Le succès international de Kassav’ le prouve : le zouk, c’est du sérieux

Pendant que la France métropolitaine glosait sur une machine à danser, le groupe antillais jouait dans le monde entier en forçant le respect des plus grands musiciens. Analyse du phénomène, alors que Kassav’ donne un concert géant pour ses 40 ans à La Défense Arena.

« J'ai donné à Marcus [le bassiste et producteur Marcus Miller, ndlr] l'album d'un groupe qui s'appelle Kassu. Vous en avez déjà entendu parler ? Ils font un rythme qu'ils appellent zouk, un style qu'ils appellent zouk... Ils ont une section de cuivres française, ça sonne afro-cubain, mais ils mettent de la samba et de la rumba ensemble, des beats africains, du rock contemporain... et ça sonne bien ! » Ainsi parlait Miles Davis de Kassav' qu'il désignera même, dans son autobiographie, comme la musique du futur au même degré que celles de Prince et Fela.
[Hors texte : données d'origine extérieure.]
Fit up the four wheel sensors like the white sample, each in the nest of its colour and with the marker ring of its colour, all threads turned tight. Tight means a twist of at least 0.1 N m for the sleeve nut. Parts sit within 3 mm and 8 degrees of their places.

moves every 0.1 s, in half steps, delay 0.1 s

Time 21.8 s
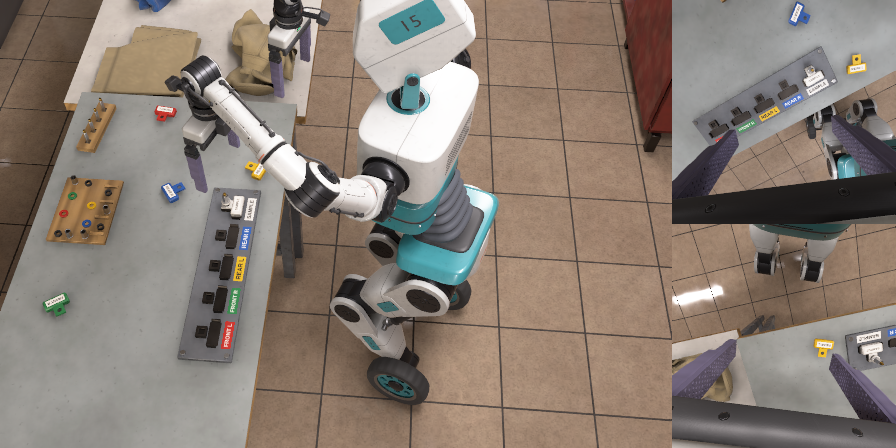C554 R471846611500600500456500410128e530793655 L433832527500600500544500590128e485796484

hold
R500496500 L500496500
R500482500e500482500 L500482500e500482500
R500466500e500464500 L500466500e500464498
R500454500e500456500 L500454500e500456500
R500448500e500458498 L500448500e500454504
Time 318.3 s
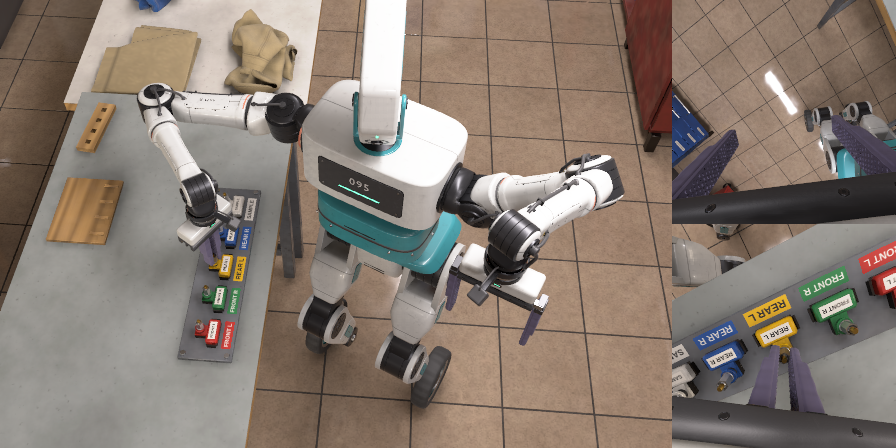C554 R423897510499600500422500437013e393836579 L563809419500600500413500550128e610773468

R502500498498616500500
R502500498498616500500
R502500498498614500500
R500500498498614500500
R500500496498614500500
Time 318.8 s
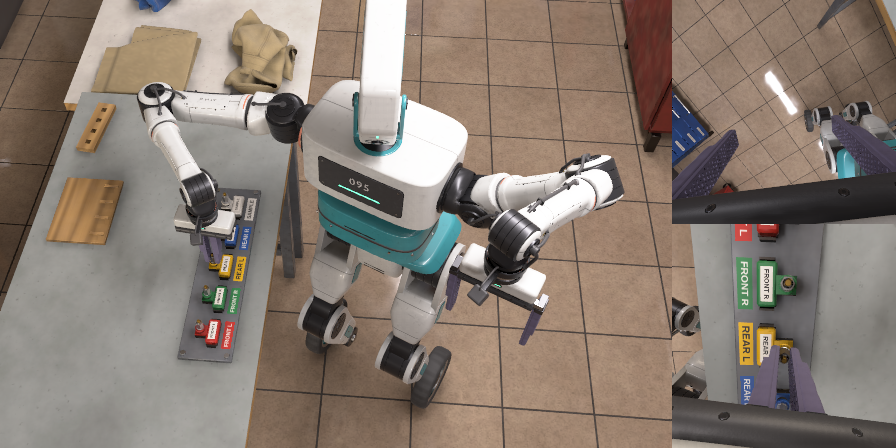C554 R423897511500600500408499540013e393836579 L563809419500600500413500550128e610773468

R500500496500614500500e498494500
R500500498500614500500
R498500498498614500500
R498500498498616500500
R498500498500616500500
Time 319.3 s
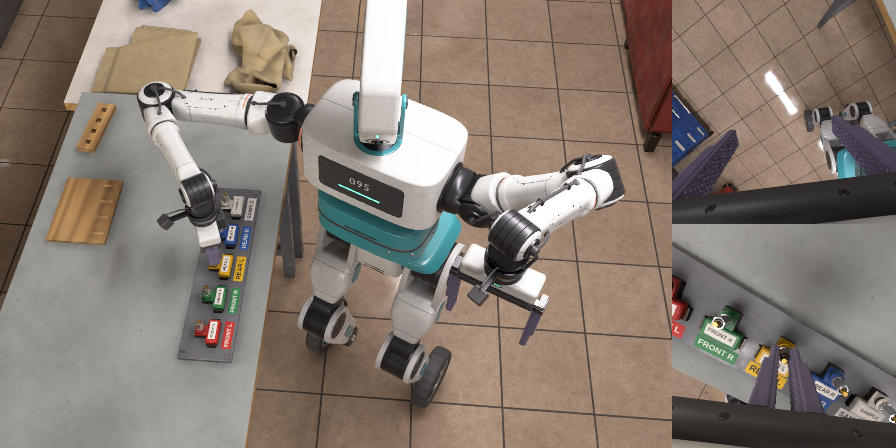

Cette interview des années 1980 est reproduite dans Kassav' – 40 ans d'histoires, un documentaire de Benjamin Marquet (diffusion en juin sur France 3) dans lequel Marcus Miller confirme l'anecdote : « Un jour, il m'appelle et me dit : “Mec, jette une oreille à ce groupe qui s'appelle Kassal'.” Je lui réponds : “Kassal' ? Comment t'écris ça ?” Et lui : “J'en sais rien ! Met la main dessus, parce que c'est mortel.” On a pris quelques éléments et on les a utilisés sur un morceau de Miles, Amandla. C'est l'un de mes groupes préférés. »

De New York à Tokyo

Quarante ans après sa formation, une longévité remarquable en soi, Kassav' fêtera son anniversaire, samedi, devant les 40 000 spectateurs de Paris La Défense Arena. Encensé par Miles Davis et une ribambelle de stars internationales questionnées dans le même documentaire (Nile Rodgers de Chic, Wyclef Jean de Fugees, Alpha Blondy, Peter Gabriel, Youssou N'Dour...), le groupe continue pourtant de susciter des réflexions goguenardes en métropole. « On se heurte toujours à une forme de condescendance qui résulte d'une méconnaissance, déplore François Pinard, producteur de Kassav' depuis 1995. Le groupe est caribéen d'abord, international ensuite, et plus proche de Nile Rodgers ou de Wyclef Jean que des artistes métropolitains. Chez nous, l'image est celle d'une musique à danser, sympa mais sans crédibilité. Or, la perception est totalement différente partout ailleurs. Quel autre groupe français a autant joué à l'étranger, sur une durée aussi longue et avec un succès jamais démenti ? En filigrane, cette anomalie questionne la relation de la France avec ses anciennes colonies. »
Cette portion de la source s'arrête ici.